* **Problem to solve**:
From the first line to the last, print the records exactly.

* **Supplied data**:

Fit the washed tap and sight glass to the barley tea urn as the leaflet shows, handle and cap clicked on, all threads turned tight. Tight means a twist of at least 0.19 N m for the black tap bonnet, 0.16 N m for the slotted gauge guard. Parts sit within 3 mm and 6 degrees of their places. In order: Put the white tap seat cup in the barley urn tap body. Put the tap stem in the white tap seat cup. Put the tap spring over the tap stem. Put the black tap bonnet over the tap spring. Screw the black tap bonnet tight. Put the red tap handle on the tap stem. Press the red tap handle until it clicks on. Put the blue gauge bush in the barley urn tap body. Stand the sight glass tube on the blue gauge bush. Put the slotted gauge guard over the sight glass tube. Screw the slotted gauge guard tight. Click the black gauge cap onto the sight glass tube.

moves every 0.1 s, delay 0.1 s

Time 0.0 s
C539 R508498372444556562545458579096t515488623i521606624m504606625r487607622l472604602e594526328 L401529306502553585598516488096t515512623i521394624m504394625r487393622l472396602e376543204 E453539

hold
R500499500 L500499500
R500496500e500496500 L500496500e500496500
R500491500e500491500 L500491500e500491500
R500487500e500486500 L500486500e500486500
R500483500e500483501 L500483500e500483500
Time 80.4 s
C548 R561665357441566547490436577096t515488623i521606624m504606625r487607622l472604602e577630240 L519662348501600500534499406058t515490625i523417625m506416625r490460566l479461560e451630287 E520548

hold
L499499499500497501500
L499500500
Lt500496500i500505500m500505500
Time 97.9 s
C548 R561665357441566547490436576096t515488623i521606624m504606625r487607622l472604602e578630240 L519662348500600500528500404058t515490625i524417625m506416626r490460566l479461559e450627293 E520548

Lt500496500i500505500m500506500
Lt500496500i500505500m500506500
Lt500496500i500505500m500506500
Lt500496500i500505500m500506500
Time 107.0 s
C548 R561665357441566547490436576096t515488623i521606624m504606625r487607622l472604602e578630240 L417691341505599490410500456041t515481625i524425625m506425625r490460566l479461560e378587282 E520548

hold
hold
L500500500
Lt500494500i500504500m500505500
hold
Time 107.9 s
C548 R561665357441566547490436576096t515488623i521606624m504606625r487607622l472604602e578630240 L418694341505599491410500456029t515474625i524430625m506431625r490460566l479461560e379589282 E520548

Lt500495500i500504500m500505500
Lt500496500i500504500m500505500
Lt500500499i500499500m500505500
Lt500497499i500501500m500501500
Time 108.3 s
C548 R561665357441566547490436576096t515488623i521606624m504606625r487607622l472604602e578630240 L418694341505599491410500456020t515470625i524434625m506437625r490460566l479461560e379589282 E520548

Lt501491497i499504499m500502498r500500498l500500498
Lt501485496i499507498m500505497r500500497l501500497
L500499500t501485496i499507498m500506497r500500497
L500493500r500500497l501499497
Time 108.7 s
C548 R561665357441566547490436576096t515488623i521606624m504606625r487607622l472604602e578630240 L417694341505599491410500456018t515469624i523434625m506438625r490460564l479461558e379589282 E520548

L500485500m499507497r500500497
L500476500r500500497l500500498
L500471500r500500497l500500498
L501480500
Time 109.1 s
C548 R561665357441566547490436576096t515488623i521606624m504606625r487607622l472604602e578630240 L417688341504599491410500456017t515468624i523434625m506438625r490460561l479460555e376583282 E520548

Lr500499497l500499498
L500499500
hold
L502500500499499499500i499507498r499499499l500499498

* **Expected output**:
Fit the washed tap and sight glass to the barley tea urn as the leaflet shows, handle and cap clicked on, all threads turned tight. Tight means a twist of at least 0.19 N m for the black tap bonnet, 0.16 N m for the slotted gauge guard. Parts sit within 3 mm and 6 degrees of their places. In order: Put the white tap seat cup in the barley urn tap body. Put the tap stem in the white tap seat cup. Put the tap spring over the tap stem. Put the black tap bonnet over the tap spring. Screw the black tap bonnet tight. Put the red tap handle on the tap stem. Press the red tap handle until it clicks on. Put the blue gauge bush in the barley urn tap body. Stand the sight glass tube on the blue gauge bush. Put the slotted gauge guard over the sight glass tube. Screw the slotted gauge guard tight. Click the black gauge cap onto the sight glass tube.

moves every 0.1 s, delay 0.1 s

Time 0.0 s
C539 R508498372444556562545458579096t515488623i521606624m504606625r487607622l472604602e594526328 L401529306502553585598516488096t515512623i521394624m504394625r487393622l472396602e376543204 E453539

hold
R500499500 L500499500
R500496500e500496500 L500496500e500496500
R500491500e500491500 L500491500e500491500
R500487500e500486500 L500486500e500486500
R500483500e500483501 L500483500e500483500
Time 80.4 s
C548 R561665357441566547490436577096t515488623i521606624m504606625r487607622l472604602e577630240 L519662348501600500534499406058t515490625i523417625m506416625r490460566l479461560e451630287 E520548

hold
L499499499500497501500
L499500500
Lt500496500i500505500m500505500
Time 97.9 s
C548 R561665357441566547490436576096t515488623i521606624m504606625r487607622l472604602e578630240 L519662348500600500528500404058t515490625i524417625m506416626r490460566l479461559e450627293 E520548

Lt500496500i500505500m500506500
Lt500496500i500505500m500506500
Lt500496500i500505500m500506500
Lt500496500i500505500m500506500
Time 107.0 s
C548 R561665357441566547490436576096t515488623i521606624m504606625r487607622l472604602e578630240 L417691341505599490410500456041t515481625i524425625m506425625r490460566l479461560e378587282 E520548

hold
hold
L500500500
Lt500494500i500504500m500505500
hold
Time 107.9 s
C548 R561665357441566547490436576096t515488623i521606624m504606625r487607622l472604602e578630240 L418694341505599491410500456029t515474625i524430625m506431625r490460566l479461560e379589282 E520548

Lt500495500i500504500m500505500
Lt500496500i500504500m500505500
Lt500500499i500499500m500505500
Lt500497499i500501500m500501500
Time 108.3 s
C548 R561665357441566547490436576096t515488623i521606624m504606625r487607622l472604602e578630240 L418694341505599491410500456020t515470625i524434625m506437625r490460566l479461560e379589282 E520548

Lt501491497i499504499m500502498r500500498l500500498
Lt501485496i499507498m500505497r500500497l501500497
L500499500t501485496i499507498m500506497r500500497
L500493500r500500497l501499497
Time 108.7 s
C548 R561665357441566547490436576096t515488623i521606624m504606625r487607622l472604602e578630240 L417694341505599491410500456018t515469624i523434625m506438625r490460564l479461558e379589282 E520548

L500485500m499507497r500500497
L500476500r500500497l500500498
L500471500r500500497l500500498
L501480500
Time 109.1 s
C548 R561665357441566547490436576096t515488623i521606624m504606625r487607622l472604602e578630240 L417688341504599491410500456017t515468624i523434625m506438625r490460561l479460555e376583282 E520548

Lr500499497l500499498
L500499500
hold
L502500500499499499500i499507498r499499499l500499498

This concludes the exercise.